I was trying to solve the exercise that says
Exercise 2-7. Write the function rightrot(b, n) which rotates the integer b to the right by n bit positions.
and i did code it, here is the code
#include <stdio.h>
int rightrot(int b, int n) {
char i = 1;
while (n > 0) {
if ((b & i) == i) {
b = b >> 1;
b = b << 25;
b = ~b;
b = b >> 1;
b = ~b;
b = b >> 24;
}
else
b = b >> 1;
n--;
}
return b;
}
int main() {
int i, j, k;
printf("Enter number: ");
scanf("%d", &i);
printf("Enter rotation: ");
scanf("%d", &j);
k = rightrot(i, j);
printf("%d\n", k);
return 0;
}
inputs and output are
Enter number: 153
Enter rotation: 3
-13
153 in binary is 00000000000000000000000010011001, so when it goes in while loop inside while it goes in if for first time (when n is 3), and as you see inside if there are 6 lines of code with bitwise operators to manipulate b and this is what i think how those 6 lines should change b
00000000000000000000000001001100
10011000000000000000000000000000
01100111111111111111111111111111
00110011111111111111111111111111
11001100000000000000000000000000
00000000000000000000000011001100
and then n is 2 and then other 2 while loops should go through else that i wont explain as if's 6 lines code itself doesn't work as i want them too, i know it because i tested them separately.
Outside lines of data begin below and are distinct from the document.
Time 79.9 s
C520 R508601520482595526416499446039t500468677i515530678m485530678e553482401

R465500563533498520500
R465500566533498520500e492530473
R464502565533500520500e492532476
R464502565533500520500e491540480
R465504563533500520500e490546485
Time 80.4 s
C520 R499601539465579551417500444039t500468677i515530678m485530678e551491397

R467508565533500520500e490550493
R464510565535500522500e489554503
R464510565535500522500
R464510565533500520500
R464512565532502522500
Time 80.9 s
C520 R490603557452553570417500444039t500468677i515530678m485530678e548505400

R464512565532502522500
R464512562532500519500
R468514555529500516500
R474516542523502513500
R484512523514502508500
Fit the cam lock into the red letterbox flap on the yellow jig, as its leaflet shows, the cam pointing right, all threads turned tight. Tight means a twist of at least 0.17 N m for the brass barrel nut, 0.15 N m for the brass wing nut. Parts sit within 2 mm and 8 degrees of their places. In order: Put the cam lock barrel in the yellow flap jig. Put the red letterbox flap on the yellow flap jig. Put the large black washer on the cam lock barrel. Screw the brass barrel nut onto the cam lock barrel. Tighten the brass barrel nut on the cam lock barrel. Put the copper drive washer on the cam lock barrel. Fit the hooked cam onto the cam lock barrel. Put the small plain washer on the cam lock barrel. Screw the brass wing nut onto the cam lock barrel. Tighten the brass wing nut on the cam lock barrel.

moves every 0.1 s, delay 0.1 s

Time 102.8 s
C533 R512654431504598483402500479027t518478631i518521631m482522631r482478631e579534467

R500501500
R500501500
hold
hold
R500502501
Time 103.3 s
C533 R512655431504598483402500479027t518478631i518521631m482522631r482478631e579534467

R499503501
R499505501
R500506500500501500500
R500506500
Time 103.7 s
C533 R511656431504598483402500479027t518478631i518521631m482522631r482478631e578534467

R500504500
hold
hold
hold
Also all that is for i am rotating binary as its 8 bit not 32 bit.
Final output should be 51, and i am using arch linux which is 64 bit fully updated, terminal is st by suckless, text editor is vim, i compiled the code using "gcc main.c -o main".
Final output should be 51
Achievable when unsigned math is used for b.
// int rightrot(int b, int n) {
int rightrot(unsigned b, int n) {
Code like b = b >> 24; does a sign extended shift right when perhaps a logical shift right is desired.